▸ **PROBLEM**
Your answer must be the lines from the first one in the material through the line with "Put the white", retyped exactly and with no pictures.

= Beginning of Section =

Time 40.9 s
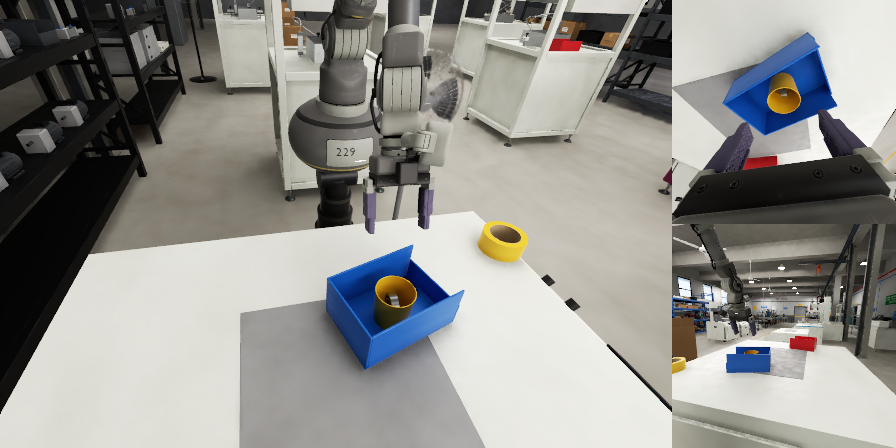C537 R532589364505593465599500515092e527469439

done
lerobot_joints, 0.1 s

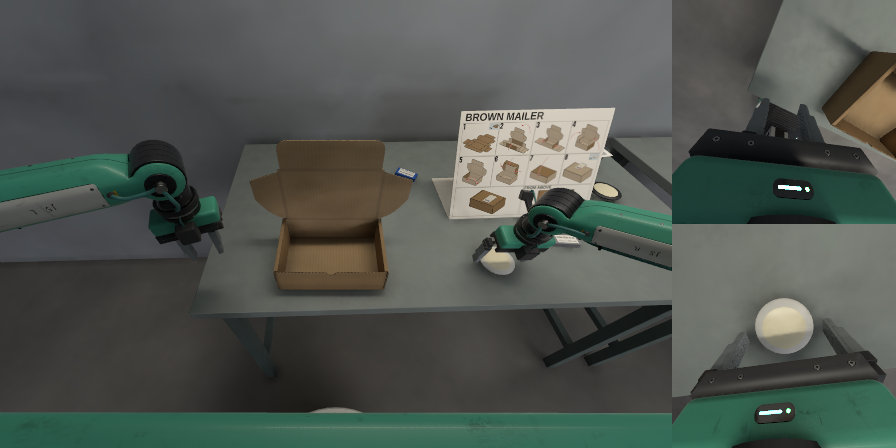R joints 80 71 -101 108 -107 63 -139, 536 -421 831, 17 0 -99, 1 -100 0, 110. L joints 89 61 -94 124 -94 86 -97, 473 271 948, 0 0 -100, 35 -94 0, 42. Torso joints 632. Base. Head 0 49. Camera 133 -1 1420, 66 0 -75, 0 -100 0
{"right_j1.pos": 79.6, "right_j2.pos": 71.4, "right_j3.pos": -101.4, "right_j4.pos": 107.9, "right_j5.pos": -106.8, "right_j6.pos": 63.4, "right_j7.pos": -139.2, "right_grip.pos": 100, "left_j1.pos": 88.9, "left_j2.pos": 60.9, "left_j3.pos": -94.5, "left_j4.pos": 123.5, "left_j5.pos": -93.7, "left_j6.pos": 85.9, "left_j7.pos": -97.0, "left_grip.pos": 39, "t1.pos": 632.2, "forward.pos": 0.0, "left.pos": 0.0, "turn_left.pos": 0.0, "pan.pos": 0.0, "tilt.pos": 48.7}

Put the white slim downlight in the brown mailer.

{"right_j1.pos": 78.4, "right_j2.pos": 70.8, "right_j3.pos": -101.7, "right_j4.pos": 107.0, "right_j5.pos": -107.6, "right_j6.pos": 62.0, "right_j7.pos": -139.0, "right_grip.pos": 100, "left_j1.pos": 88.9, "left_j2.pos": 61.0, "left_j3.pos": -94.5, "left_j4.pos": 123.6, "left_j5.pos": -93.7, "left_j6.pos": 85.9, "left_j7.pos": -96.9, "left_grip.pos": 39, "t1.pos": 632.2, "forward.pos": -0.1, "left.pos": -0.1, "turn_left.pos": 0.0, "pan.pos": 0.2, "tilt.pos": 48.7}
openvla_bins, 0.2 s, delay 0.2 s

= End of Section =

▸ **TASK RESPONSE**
Time 40.9 s
C537 R532589364505593465599500515092e527469439

done
lerobot_joints, 0.1 s

R joints 80 71 -101 108 -107 63 -139, 536 -421 831, 17 0 -99, 1 -100 0, 110. L joints 89 61 -94 124 -94 86 -97, 473 271 948, 0 0 -100, 35 -94 0, 42. Torso joints 632. Base. Head 0 49. Camera 133 -1 1420, 66 0 -75, 0 -100 0
{"right_j1.pos": 79.6, "right_j2.pos": 71.4, "right_j3.pos": -101.4, "right_j4.pos": 107.9, "right_j5.pos": -106.8, "right_j6.pos": 63.4, "right_j7.pos": -139.2, "right_grip.pos": 100, "left_j1.pos": 88.9, "left_j2.pos": 60.9, "left_j3.pos": -94.5, "left_j4.pos": 123.5, "left_j5.pos": -93.7, "left_j6.pos": 85.9, "left_j7.pos": -97.0, "left_grip.pos": 39, "t1.pos": 632.2, "forward.pos": 0.0, "left.pos": 0.0, "turn_left.pos": 0.0, "pan.pos": 0.0, "tilt.pos": 48.7}

Put the white slim downlight in the brown mailer.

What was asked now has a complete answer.